そうそう、年始めは「教育文化会館」だっけ?雪まつり期間中に上演された「亀、もしくは、、」だった。
これが、とってもおもしろくて、次は何を見よう。と食指が沸いてきたのだ。
中央からやって来る舞台などはチケットが高くて、なかなか見に行けないけれど
札幌で作るものは比較的、ちょっと行ってみようかな?と思える金額。

先週、観たばかりの「父と暮らせば」は、なんと1000円!!
木戸銭方式で見終わった後に、あなたがどのくらいの価値があったか判断してくださいというものだが
1000円なんて、ありえない金額。
宮沢りえちゃんの映画版はテレビで見たな〜と思うけれど、あまりちゃんと覚えていなかった。
重いテーマだったかな〜。

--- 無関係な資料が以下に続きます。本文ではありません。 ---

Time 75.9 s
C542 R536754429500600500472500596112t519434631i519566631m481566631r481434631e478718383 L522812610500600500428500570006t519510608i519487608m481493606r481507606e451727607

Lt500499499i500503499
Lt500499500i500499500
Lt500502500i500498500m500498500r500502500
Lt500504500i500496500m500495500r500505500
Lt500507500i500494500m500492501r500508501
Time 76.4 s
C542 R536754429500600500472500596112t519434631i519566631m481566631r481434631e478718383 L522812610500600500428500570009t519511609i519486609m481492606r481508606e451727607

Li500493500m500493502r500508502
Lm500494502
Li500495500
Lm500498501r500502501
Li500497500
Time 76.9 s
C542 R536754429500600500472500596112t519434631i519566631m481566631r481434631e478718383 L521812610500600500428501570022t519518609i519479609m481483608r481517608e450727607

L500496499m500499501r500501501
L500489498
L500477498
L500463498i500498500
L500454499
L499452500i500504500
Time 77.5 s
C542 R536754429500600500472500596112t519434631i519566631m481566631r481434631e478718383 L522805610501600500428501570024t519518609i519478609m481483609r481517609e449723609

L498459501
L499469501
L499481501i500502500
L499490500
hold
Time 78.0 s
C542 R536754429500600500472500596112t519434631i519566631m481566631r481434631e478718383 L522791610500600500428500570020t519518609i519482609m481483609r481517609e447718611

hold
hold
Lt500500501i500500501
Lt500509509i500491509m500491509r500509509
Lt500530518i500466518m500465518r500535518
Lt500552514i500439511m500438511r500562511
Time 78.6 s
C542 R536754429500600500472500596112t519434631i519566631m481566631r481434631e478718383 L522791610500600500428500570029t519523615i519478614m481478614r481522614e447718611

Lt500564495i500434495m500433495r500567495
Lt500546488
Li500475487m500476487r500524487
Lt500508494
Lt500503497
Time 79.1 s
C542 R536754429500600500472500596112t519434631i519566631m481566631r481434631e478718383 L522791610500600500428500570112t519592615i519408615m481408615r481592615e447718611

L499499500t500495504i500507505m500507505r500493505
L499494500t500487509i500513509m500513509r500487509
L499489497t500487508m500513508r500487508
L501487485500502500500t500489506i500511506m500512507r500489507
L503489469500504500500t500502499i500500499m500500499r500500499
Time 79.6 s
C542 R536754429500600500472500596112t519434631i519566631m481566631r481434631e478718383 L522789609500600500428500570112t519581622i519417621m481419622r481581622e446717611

そんな気分で行くと、なんと2人芝居で上演時間90分以上という。
うれしいと思うより、長いな〜と思った。
それが、もう、素晴らしかったのだ。もう、思いっきり拍手したよ。「よかったよ〜〜!」と伝えたかったもの。
終盤の押し入れにおとうさんが。。。のシーンで涙が溢れてきて、鼻をすすりながら席を立つと
主演の2人が立っていた。美津江役の松村沙瑛子さんが、舞台ではあんなに存在感があって大きく見えたのに
思ったより小柄で驚いた。
「よかったです。観られてよかったです」伝えられて良かった。
隣りではそのままの「おとったん」役の松橋勝巳さん。おとった〜ん!と抱きしめたかったよ。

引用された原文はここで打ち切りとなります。